When he arrived at the line shack, Brevoort was talking with the hard-riding messenger. Near them stood the thoroughbred, his flanks heaving, his neck sweat-blackened, his sides quivering with fatigue. He had covered fifty miles in five hours.

"—and countin' the Concho stuff—I'd say something like two hundred head," the messenger was saying. "Brent'll be in to-morrow, long 'bout noon. So far, she worked slick. No trouble and a show of gettin' through without any trouble. Not much young stock, so they're drivin' fast."

Brevoort turned to Pete. "Take this horse over to the corral. Tell Moody that Harper is in, and that the boys will be here in a couple of days. He'll know what to do."

Pete rode at a high lope, leading the thoroughbred, and wondering why the messenger had not gone on to the corral. Moody, the cook, a grizzled, heavy-featured man, too old for hard riding, expressed no surprise at Pete's message, but awakened the Mexican stableman and told him to fetch up a "real one," which the Mexican did with alertness, returning to the house leading another sleek and powerful thoroughbred. "Take him over to the shack," said Moody. "Harper wants him." And he gave Pete a package of food which he had been preparing while the Mexican was at the stable.

When Pete returned to the line shack he found Brevoort sitting in the doorway smoking, and the messenger asleep on the ground, his head on his saddle.

"Here's your horse," said Brevoort, "and some chuck."

Harper sat up quickly, too quickly for a man who had ridden as far as he had.

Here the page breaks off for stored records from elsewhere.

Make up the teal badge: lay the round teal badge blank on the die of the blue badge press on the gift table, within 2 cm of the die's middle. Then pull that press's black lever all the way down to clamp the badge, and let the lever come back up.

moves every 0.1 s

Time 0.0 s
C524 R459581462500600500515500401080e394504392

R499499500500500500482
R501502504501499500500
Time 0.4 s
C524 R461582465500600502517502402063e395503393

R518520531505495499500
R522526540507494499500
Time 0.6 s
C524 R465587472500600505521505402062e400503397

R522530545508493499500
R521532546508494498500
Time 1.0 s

Pete wondered at the other's hardihood and grit, for Harper was instantly on his feet and saddling the fresh horse, and incidentally cursing the Olla, Brent, and the universe in general, with a gusto which bespoke plenty of unspoiled vigor.

"Tell Brent the coast is clear," said Brevoort as Harper mounted.

They could hear his horse getting into his stride long before the sound of his hoofbeats was swallowed up in the abyss of the night.

Pete turned in. Brevoort rode out to drift along the line fence until daylight.